Error when trying to add documents layer to maps

looknleap · August 18, 2020, 10:32pm

I am trying to get a map visualization working, but I get the error: "Couldn't find any index patterns with geospatial fields"

As shown below, I have have the index template setup with a geoip field mapping (2 actually, client_GeoIP and geoip), the logstash output to elasticsearch is set to create geoip fields, and I see what I believe to be correctly created geoip fields in a document.

I don't know what else needs to happen to be able to get this into maps.

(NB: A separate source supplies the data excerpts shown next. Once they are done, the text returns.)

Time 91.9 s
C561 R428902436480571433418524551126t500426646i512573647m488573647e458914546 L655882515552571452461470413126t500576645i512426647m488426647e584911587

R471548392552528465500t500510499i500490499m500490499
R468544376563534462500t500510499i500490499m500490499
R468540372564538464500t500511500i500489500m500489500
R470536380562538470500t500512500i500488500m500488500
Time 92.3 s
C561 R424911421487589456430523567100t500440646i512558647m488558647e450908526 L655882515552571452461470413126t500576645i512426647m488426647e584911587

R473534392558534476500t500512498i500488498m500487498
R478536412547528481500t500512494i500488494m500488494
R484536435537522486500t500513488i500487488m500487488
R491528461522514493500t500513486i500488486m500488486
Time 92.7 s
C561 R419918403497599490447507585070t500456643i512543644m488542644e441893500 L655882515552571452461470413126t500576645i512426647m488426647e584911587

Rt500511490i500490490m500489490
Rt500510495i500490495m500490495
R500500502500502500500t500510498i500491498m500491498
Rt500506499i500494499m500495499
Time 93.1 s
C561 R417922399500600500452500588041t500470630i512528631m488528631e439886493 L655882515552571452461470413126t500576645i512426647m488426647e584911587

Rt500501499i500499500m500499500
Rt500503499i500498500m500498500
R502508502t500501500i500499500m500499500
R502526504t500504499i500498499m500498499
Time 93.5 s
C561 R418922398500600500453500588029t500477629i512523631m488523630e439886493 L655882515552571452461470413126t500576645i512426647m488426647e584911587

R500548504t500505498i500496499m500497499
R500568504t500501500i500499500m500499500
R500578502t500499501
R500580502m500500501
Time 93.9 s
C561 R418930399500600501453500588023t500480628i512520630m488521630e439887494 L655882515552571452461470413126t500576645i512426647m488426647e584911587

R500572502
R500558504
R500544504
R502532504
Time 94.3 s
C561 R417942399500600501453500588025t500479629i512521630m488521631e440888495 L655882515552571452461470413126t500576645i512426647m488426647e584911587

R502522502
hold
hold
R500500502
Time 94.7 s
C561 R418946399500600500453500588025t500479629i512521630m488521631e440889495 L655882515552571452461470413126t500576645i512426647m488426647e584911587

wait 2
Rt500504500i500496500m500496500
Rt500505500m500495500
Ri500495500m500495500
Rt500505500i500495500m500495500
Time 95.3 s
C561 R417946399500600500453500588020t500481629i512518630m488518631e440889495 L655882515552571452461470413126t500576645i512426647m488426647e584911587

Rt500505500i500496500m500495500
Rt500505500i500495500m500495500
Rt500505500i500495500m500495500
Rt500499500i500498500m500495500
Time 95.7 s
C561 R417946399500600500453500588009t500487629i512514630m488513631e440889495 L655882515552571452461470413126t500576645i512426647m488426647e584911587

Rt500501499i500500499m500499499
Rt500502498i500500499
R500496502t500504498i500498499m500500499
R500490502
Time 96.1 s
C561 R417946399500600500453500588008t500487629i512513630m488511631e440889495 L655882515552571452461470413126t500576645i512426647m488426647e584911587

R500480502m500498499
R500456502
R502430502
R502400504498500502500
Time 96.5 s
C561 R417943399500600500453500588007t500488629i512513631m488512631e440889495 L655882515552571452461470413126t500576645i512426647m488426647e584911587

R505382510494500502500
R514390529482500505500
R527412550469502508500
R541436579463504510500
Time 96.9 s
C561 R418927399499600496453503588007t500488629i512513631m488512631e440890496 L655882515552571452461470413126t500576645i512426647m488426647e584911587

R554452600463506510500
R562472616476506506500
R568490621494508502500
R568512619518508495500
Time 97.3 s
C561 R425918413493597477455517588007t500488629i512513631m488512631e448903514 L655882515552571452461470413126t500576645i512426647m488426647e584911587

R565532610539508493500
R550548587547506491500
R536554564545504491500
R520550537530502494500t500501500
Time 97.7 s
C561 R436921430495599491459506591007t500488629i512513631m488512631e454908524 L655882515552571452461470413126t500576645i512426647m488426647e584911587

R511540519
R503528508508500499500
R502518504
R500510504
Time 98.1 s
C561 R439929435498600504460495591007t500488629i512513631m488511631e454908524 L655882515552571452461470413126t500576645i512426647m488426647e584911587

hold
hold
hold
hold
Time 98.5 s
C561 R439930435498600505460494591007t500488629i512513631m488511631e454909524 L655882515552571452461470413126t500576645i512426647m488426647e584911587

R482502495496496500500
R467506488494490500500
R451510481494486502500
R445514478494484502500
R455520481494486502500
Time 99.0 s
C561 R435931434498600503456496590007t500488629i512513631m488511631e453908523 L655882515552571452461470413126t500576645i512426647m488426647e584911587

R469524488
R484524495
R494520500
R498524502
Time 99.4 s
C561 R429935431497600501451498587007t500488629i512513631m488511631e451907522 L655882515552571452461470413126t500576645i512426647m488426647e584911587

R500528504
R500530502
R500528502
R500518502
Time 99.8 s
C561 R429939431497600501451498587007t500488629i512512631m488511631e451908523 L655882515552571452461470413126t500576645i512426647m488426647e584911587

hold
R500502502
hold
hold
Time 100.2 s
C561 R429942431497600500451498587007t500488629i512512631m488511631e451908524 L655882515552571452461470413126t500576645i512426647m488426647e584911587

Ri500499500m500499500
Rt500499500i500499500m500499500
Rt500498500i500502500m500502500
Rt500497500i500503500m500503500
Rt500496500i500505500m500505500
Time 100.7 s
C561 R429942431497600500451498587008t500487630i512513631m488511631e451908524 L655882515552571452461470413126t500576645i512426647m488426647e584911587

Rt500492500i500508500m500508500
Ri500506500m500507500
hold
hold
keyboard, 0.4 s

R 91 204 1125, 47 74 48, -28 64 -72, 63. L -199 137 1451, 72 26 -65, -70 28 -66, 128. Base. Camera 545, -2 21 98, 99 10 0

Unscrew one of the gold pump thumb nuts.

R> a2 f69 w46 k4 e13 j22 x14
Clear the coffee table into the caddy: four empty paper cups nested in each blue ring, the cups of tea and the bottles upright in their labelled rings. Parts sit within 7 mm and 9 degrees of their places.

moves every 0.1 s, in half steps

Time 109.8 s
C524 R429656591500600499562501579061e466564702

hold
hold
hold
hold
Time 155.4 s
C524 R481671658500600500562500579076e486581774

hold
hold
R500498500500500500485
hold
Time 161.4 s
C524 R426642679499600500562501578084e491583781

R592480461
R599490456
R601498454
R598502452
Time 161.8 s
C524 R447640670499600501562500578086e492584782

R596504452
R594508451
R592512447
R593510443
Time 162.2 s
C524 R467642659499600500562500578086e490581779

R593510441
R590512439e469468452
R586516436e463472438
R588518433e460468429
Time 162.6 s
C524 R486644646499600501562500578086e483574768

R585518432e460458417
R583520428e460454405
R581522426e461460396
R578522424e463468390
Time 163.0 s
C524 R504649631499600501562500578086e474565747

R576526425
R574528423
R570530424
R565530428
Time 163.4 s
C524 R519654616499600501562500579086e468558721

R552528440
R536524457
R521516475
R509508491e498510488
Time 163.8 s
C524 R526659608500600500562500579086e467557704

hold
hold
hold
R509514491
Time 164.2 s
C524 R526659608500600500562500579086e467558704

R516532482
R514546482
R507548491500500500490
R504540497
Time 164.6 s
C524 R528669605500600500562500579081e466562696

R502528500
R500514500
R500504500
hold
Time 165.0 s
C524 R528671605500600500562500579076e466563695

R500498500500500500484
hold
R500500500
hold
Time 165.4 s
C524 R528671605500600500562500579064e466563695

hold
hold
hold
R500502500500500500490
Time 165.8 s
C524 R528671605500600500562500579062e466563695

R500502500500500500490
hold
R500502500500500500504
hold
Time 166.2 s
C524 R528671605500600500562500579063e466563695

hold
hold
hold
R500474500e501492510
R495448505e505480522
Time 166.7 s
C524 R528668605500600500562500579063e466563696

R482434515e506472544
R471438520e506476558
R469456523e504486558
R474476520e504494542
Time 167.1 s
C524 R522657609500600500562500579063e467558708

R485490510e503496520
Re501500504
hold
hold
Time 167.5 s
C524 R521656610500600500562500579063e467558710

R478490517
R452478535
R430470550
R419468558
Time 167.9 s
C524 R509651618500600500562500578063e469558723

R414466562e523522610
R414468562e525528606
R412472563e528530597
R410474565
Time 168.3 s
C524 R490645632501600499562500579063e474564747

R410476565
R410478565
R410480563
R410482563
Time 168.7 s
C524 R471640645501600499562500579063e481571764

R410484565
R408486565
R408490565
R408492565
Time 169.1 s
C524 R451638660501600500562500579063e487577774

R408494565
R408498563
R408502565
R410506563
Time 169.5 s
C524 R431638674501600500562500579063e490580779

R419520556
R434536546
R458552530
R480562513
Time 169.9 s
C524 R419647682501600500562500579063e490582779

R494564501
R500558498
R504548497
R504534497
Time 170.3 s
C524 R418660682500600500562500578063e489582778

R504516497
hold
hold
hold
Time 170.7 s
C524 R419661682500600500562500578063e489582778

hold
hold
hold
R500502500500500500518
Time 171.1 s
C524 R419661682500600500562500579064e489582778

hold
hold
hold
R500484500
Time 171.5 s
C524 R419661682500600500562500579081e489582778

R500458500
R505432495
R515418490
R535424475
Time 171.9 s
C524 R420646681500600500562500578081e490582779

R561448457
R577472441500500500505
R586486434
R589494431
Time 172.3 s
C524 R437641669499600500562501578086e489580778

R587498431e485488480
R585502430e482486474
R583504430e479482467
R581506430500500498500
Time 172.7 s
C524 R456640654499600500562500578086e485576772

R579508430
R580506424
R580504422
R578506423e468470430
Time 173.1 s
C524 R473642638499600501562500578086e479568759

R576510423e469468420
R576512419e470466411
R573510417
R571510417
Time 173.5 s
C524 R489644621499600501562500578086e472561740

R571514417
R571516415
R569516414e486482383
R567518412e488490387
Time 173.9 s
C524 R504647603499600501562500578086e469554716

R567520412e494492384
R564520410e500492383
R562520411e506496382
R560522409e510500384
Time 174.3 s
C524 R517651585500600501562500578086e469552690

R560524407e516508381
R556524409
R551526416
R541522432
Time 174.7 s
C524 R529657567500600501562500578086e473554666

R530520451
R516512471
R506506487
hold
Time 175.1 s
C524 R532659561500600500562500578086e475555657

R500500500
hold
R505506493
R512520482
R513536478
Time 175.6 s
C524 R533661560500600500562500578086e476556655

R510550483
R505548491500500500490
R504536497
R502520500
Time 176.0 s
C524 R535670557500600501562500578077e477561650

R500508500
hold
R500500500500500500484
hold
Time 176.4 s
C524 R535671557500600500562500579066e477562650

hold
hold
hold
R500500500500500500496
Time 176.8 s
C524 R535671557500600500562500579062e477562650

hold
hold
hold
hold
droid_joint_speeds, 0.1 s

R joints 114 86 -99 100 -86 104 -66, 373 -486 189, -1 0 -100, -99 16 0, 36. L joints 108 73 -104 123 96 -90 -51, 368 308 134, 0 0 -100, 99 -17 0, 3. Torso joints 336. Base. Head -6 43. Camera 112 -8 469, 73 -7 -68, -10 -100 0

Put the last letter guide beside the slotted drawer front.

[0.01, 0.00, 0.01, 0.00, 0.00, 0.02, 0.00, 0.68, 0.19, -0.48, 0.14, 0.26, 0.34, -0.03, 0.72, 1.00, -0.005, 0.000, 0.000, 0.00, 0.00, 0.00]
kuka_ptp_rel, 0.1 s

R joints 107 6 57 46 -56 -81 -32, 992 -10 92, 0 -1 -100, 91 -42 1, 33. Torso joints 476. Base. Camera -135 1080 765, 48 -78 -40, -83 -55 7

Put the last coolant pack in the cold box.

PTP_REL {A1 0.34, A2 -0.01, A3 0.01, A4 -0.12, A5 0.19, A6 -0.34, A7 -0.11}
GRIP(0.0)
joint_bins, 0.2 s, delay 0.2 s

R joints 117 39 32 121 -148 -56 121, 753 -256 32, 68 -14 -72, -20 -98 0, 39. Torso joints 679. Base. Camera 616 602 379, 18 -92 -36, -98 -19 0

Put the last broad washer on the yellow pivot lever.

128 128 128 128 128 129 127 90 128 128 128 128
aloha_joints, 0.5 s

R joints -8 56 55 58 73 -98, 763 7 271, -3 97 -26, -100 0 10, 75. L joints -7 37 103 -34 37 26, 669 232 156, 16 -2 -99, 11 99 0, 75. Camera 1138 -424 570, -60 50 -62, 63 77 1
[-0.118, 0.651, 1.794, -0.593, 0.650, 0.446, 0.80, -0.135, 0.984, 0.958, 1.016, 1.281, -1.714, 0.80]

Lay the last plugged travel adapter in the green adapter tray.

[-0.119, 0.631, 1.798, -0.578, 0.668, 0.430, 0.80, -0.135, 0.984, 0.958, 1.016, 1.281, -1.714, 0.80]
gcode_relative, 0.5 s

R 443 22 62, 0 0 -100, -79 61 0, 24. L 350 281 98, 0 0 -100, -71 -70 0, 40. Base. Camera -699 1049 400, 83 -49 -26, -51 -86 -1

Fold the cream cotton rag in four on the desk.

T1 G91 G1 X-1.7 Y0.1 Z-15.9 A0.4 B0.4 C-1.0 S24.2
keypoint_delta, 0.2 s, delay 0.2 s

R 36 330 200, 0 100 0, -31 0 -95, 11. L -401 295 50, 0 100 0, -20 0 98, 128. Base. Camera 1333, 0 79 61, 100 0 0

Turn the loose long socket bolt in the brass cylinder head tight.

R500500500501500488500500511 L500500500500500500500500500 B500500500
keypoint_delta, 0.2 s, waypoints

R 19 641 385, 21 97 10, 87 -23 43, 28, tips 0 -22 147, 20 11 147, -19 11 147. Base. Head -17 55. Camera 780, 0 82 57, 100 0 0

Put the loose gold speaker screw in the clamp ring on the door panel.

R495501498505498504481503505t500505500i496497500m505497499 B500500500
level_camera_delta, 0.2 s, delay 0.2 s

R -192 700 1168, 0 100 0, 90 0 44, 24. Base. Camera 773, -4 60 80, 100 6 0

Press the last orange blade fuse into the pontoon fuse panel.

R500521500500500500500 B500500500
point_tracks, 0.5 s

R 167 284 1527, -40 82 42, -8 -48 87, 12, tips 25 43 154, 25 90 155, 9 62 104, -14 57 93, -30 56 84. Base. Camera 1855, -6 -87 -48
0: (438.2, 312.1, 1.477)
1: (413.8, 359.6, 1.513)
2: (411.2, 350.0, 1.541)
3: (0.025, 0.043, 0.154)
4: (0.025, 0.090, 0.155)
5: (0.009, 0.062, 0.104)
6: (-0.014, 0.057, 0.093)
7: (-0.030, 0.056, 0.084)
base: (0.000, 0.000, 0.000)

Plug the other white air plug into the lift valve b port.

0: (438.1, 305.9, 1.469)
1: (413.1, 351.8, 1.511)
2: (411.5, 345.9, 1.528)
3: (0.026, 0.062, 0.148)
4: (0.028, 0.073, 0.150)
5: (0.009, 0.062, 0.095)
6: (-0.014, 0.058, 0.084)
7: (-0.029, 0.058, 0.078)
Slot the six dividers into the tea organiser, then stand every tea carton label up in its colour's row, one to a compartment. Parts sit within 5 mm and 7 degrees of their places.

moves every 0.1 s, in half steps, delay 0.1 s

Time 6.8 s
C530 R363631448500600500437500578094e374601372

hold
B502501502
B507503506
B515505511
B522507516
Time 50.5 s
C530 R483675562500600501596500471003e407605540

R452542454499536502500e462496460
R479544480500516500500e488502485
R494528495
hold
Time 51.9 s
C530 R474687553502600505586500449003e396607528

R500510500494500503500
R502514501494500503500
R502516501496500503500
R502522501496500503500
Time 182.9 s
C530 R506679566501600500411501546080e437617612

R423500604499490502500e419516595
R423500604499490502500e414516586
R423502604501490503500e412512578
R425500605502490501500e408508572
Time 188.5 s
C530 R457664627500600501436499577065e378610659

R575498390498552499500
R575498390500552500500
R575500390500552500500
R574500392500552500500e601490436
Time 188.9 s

Pipeline: WAF --> Logstash --> Elasticsearch

Versions:

Elasticsearch: 7.9.0
Logstash 7.9.0

Here are the relevant fields from a syslog entry in Elasticsearch

"Client_GeoIP": {
  "country_code2": "US",
  "ip": "161.0.10.82",
  "region_code": "NY",
  "longitude": -74.0014,
  "latitude": 40.7503,
  "location": {
    "lon": -74.0014,
    "lat": 40.7503
  },
},
"geoip": {
  "country_code2": "US",
  "ip": "161.0.10.82",
  "longitude": -74.0014,
  "latitude": 40.7503,
  "location": {
    "lon": -74.0014,
    "lat": 40.7503
  },
},

Index Template (Relevant Portion)

...
      "geoip": {
        "dynamic": true,
        "properties": {
          "ip": {
            "type": "ip"
          },
          "latitude": {
            "type": "half_float"
          },
          "location": {
            "type": "geo_point"
          },
          "longitude": {
            "type": "half_float"
          }
        }
      },
      "Client_GeoIP": {
        "dynamic": true,
        "type": "object",
        "properties": {
          "ip": {
            "type": "ip"
          },
          "latitude": {
            "type": "half_float"
          },
          "location": {
            "type": "geo_point"
          },
          "longitude": {
            "type": "half_float"
          }
        }
...

Logstash syslog pipeline config (relevant portions)

...
filter {
...
    if ([Client_IP]) {
        geoip { 
            source => "Client_IP"
            target => "Client_GeoIP"
        }
        geoip {
            source => "Client_IP"
        }
    }
}
output {
    elasticsearch {
...
    template_name => "syslog"
    }
}

aaron-nimocks · August 19, 2020, 12:11am

Seems correct. If you made changes after the initial index pattern was created you might need to go refresh it.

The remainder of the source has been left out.